This investigation presents a powerful predictive model to determine crude oil formation volume factor (FVF) using state-of-the-art computational intelligence (CI) techniques. FVF is a vital pressure-volume-temperature (PVT) parameter used to characterize hydrocarbon systems and is pivotal to reserve evaluation studies and reservoir engineering calculations. Ideally, FVF is measured at the laboratory scale; however, prognostic tools to evaluate this parameter can aid in optimizing time and cost estimates. The database utilized in this study is obtained from open literature and covers statistics of crude oils of Pakistan, Iran, UAE, and Malaysia. Resultantly, this allows to move step forward towards the creation of a generalized model.
Multiple CI algorithms are considered, including Artificial Neural Networks (ANN) and Artificial Neural Fuzzy Inference Systems (ANFIS). Models for CI are developed utilizing an optimization strategy for various parameters/hyper-parameters of the respective algorithms. Unique permutations and combinations for the number of perceptron and their resident layers is investigated to reach a solution that provides the most optimum output. These intelligent models are produced as a function of the parameters intrinsically affecting FVF; reservoir temperature, solution GOR, gas specific gravity, and crude oil API gravity. Comparative analysis of various CI models is performed using visualization/statistical analysis and the best model pointed out. Finally, the mathematical equation extraction to determine FVF is accomplished with the respective weights and bias for the model presented.
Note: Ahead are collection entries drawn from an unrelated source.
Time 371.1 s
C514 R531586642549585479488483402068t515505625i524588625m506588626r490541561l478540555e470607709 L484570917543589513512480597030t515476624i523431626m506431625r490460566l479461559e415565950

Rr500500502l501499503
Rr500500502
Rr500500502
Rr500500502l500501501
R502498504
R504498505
Graphical analysis using scatter plots with a coefficient of determination (R2) illustrates that ANN equation produces the most accurate predictions for oil FVF with R2 in excess of 0.96. Moreover, during this study an error metric is developed comprising of multiple analysis parameters; Average Absolute Error (AAE), Root Mean Squared Error (RMSE), correlation coefficient (R). All models investigated are tested on an unseen dataset to prevent the development of a biased model. Performance of the established CI models are gauged based on this error metric, which demonstrates that ANN outperforms the other models with error within 2% of the measured PVT values. A computationally derived intelligent model proves to provide the strongest predictive capabilities as it maps complex non-linear interactions between various input parameters leading to FVF.